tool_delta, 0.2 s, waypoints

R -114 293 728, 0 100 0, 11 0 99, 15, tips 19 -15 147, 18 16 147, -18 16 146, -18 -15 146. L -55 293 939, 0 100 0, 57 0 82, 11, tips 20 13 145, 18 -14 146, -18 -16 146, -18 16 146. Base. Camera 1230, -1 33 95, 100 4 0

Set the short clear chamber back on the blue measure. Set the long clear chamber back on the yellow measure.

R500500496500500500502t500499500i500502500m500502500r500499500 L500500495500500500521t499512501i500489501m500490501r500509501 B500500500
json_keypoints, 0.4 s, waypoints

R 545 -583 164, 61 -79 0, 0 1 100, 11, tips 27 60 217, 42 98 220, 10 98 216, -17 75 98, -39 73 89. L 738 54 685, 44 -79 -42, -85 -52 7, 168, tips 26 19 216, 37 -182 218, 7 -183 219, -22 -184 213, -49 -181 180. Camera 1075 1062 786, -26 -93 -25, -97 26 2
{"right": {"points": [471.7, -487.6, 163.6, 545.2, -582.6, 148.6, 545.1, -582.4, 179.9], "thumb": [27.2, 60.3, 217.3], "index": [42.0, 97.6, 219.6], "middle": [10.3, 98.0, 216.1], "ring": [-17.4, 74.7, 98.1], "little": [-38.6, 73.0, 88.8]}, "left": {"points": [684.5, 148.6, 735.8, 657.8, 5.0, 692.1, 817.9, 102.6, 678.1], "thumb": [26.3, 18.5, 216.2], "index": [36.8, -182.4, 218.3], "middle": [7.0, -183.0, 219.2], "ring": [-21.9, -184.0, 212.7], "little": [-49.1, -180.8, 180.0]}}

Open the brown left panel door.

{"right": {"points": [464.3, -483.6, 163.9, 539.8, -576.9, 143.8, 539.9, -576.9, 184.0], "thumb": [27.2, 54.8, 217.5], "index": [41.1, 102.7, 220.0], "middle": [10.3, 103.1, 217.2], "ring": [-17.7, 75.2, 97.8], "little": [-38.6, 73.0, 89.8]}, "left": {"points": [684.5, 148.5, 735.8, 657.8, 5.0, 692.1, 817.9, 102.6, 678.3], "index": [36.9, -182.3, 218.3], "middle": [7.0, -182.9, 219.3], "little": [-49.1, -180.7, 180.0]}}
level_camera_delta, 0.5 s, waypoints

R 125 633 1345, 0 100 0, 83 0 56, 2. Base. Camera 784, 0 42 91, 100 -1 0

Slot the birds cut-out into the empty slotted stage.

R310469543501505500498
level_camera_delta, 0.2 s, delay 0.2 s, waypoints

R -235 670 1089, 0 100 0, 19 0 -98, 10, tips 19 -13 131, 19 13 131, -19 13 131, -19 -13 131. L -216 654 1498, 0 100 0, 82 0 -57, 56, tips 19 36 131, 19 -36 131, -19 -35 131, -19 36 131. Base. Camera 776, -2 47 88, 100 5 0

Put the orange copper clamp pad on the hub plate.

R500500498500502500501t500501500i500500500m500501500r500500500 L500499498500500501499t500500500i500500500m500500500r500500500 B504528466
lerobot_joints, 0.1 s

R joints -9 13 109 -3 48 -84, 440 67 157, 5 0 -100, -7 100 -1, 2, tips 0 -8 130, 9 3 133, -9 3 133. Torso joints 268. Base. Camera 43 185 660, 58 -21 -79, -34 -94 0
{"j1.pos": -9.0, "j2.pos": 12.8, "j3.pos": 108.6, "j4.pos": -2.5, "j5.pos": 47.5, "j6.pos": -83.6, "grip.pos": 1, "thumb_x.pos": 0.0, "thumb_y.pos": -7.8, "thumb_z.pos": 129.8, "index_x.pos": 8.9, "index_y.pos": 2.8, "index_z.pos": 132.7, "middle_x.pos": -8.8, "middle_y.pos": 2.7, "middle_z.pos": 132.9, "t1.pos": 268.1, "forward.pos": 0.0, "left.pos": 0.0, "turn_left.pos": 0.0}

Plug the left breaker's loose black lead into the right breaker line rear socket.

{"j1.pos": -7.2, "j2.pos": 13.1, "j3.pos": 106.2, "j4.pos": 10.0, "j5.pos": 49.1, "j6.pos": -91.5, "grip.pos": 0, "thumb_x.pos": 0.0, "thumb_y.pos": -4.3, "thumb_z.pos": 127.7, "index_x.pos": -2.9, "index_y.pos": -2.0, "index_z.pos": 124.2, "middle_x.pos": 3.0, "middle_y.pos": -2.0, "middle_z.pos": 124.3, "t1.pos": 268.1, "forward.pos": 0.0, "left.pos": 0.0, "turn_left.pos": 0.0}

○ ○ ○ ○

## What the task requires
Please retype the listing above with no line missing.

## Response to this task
tool_delta, 0.2 s, waypoints

R -114 293 728, 0 100 0, 11 0 99, 15, tips 19 -15 147, 18 16 147, -18 16 146, -18 -15 146. L -55 293 939, 0 100 0, 57 0 82, 11, tips 20 13 145, 18 -14 146, -18 -16 146, -18 16 146. Base. Camera 1230, -1 33 95, 100 4 0

Set the short clear chamber back on the blue measure. Set the long clear chamber back on the yellow measure.

R500500496500500500502t500499500i500502500m500502500r500499500 L500500495500500500521t499512501i500489501m500490501r500509501 B500500500
json_keypoints, 0.4 s, waypoints

R 545 -583 164, 61 -79 0, 0 1 100, 11, tips 27 60 217, 42 98 220, 10 98 216, -17 75 98, -39 73 89. L 738 54 685, 44 -79 -42, -85 -52 7, 168, tips 26 19 216, 37 -182 218, 7 -183 219, -22 -184 213, -49 -181 180. Camera 1075 1062 786, -26 -93 -25, -97 26 2
{"right": {"points": [471.7, -487.6, 163.6, 545.2, -582.6, 148.6, 545.1, -582.4, 179.9], "thumb": [27.2, 60.3, 217.3], "index": [42.0, 97.6, 219.6], "middle": [10.3, 98.0, 216.1], "ring": [-17.4, 74.7, 98.1], "little": [-38.6, 73.0, 88.8]}, "left": {"points": [684.5, 148.6, 735.8, 657.8, 5.0, 692.1, 817.9, 102.6, 678.1], "thumb": [26.3, 18.5, 216.2], "index": [36.8, -182.4, 218.3], "middle": [7.0, -183.0, 219.2], "ring": [-21.9, -184.0, 212.7], "little": [-49.1, -180.8, 180.0]}}

Open the brown left panel door.

{"right": {"points": [464.3, -483.6, 163.9, 539.8, -576.9, 143.8, 539.9, -576.9, 184.0], "thumb": [27.2, 54.8, 217.5], "index": [41.1, 102.7, 220.0], "middle": [10.3, 103.1, 217.2], "ring": [-17.7, 75.2, 97.8], "little": [-38.6, 73.0, 89.8]}, "left": {"points": [684.5, 148.5, 735.8, 657.8, 5.0, 692.1, 817.9, 102.6, 678.3], "index": [36.9, -182.3, 218.3], "middle": [7.0, -182.9, 219.3], "little": [-49.1, -180.7, 180.0]}}
level_camera_delta, 0.5 s, waypoints

R 125 633 1345, 0 100 0, 83 0 56, 2. Base. Camera 784, 0 42 91, 100 -1 0

Slot the birds cut-out into the empty slotted stage.

R310469543501505500498
level_camera_delta, 0.2 s, delay 0.2 s, waypoints

R -235 670 1089, 0 100 0, 19 0 -98, 10, tips 19 -13 131, 19 13 131, -19 13 131, -19 -13 131. L -216 654 1498, 0 100 0, 82 0 -57, 56, tips 19 36 131, 19 -36 131, -19 -35 131, -19 36 131. Base. Camera 776, -2 47 88, 100 5 0

Put the orange copper clamp pad on the hub plate.

R500500498500502500501t500501500i500500500m500501500r500500500 L500499498500500501499t500500500i500500500m500500500r500500500 B504528466
lerobot_joints, 0.1 s

R joints -9 13 109 -3 48 -84, 440 67 157, 5 0 -100, -7 100 -1, 2, tips 0 -8 130, 9 3 133, -9 3 133. Torso joints 268. Base. Camera 43 185 660, 58 -21 -79, -34 -94 0
{"j1.pos": -9.0, "j2.pos": 12.8, "j3.pos": 108.6, "j4.pos": -2.5, "j5.pos": 47.5, "j6.pos": -83.6, "grip.pos": 1, "thumb_x.pos": 0.0, "thumb_y.pos": -7.8, "thumb_z.pos": 129.8, "index_x.pos": 8.9, "index_y.pos": 2.8, "index_z.pos": 132.7, "middle_x.pos": -8.8, "middle_y.pos": 2.7, "middle_z.pos": 132.9, "t1.pos": 268.1, "forward.pos": 0.0, "left.pos": 0.0, "turn_left.pos": 0.0}

Plug the left breaker's loose black lead into the right breaker line rear socket.

{"j1.pos": -7.2, "j2.pos": 13.1, "j3.pos": 106.2, "j4.pos": 10.0, "j5.pos": 49.1, "j6.pos": -91.5, "grip.pos": 0, "thumb_x.pos": 0.0, "thumb_y.pos": -4.3, "thumb_z.pos": 127.7, "index_x.pos": -2.9, "index_y.pos": -2.0, "index_z.pos": 124.2, "middle_x.pos": 3.0, "middle_y.pos": -2.0, "middle_z.pos": 124.3, "t1.pos": 268.1, "forward.pos": 0.0, "left.pos": 0.0, "turn_left.pos": 0.0}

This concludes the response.